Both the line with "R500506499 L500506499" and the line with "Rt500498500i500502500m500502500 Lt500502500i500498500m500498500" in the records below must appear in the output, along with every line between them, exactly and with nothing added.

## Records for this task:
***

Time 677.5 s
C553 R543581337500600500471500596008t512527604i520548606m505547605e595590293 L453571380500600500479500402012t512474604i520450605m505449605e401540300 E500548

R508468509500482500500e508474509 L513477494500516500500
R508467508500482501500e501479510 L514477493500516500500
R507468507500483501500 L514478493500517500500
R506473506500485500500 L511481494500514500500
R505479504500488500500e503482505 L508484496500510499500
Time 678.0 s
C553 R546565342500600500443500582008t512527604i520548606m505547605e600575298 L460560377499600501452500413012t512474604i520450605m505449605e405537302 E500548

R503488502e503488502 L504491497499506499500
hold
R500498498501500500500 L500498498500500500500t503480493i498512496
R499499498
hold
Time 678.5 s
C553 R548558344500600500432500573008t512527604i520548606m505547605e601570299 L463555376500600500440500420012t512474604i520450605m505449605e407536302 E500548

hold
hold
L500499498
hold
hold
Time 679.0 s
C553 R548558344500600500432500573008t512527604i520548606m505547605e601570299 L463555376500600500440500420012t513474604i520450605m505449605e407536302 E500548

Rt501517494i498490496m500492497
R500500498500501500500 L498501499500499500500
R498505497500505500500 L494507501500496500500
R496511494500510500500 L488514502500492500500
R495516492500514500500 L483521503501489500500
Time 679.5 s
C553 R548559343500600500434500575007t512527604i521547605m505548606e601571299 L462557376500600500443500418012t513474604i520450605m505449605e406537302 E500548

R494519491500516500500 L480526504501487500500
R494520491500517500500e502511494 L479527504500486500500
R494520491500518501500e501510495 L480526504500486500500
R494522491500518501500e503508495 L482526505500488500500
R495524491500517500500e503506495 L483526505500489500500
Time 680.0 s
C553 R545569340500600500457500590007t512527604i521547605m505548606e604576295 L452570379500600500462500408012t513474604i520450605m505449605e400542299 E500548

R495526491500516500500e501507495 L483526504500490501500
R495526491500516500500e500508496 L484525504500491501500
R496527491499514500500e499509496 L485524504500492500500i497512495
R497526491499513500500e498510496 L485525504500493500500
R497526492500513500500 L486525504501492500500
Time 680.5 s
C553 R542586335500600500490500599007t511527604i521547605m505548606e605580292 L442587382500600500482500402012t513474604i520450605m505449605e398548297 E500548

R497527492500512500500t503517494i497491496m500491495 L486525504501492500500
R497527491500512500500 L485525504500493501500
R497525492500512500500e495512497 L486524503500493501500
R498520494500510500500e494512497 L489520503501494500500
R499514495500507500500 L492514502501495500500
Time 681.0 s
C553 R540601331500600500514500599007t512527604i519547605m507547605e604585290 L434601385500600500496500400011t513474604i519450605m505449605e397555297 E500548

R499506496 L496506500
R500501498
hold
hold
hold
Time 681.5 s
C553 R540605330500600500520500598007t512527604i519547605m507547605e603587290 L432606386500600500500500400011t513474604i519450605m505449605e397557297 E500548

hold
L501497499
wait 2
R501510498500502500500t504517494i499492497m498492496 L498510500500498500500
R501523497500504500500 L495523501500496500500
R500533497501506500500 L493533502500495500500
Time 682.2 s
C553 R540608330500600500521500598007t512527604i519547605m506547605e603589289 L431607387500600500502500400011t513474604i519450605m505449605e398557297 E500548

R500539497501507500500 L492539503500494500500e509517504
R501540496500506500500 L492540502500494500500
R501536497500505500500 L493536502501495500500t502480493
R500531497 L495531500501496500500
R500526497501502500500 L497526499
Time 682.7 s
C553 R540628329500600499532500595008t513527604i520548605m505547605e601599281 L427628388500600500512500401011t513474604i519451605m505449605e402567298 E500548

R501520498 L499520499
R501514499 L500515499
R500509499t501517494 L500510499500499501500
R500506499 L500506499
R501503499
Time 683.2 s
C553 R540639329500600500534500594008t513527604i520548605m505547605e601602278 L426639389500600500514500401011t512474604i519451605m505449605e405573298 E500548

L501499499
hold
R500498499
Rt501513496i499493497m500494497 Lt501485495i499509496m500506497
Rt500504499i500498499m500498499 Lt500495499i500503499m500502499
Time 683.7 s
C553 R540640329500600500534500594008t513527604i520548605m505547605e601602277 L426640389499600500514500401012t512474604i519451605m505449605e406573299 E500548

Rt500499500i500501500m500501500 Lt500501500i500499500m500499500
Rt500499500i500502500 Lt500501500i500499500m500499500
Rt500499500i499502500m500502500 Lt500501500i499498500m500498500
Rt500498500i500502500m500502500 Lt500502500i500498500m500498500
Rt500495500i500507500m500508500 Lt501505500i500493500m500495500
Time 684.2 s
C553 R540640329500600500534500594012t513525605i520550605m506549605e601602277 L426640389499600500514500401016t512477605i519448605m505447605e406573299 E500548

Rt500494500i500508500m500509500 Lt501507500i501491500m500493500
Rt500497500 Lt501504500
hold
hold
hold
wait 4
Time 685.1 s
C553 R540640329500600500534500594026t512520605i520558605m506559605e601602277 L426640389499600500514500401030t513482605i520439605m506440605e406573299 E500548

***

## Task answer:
R500506499 L500506499
R501503499
Time 683.2 s
C553 R540639329500600500534500594008t513527604i520548605m505547605e601602278 L426639389500600500514500401011t512474604i519451605m505449605e405573298 E500548

L501499499
hold
R500498499
Rt501513496i499493497m500494497 Lt501485495i499509496m500506497
Rt500504499i500498499m500498499 Lt500495499i500503499m500502499
Time 683.7 s
C553 R540640329500600500534500594008t513527604i520548605m505547605e601602277 L426640389499600500514500401012t512474604i519451605m505449605e406573299 E500548

Rt500499500i500501500m500501500 Lt500501500i500499500m500499500
Rt500499500i500502500 Lt500501500i500499500m500499500
Rt500499500i499502500m500502500 Lt500501500i499498500m500498500
Rt500498500i500502500m500502500 Lt500502500i500498500m500498500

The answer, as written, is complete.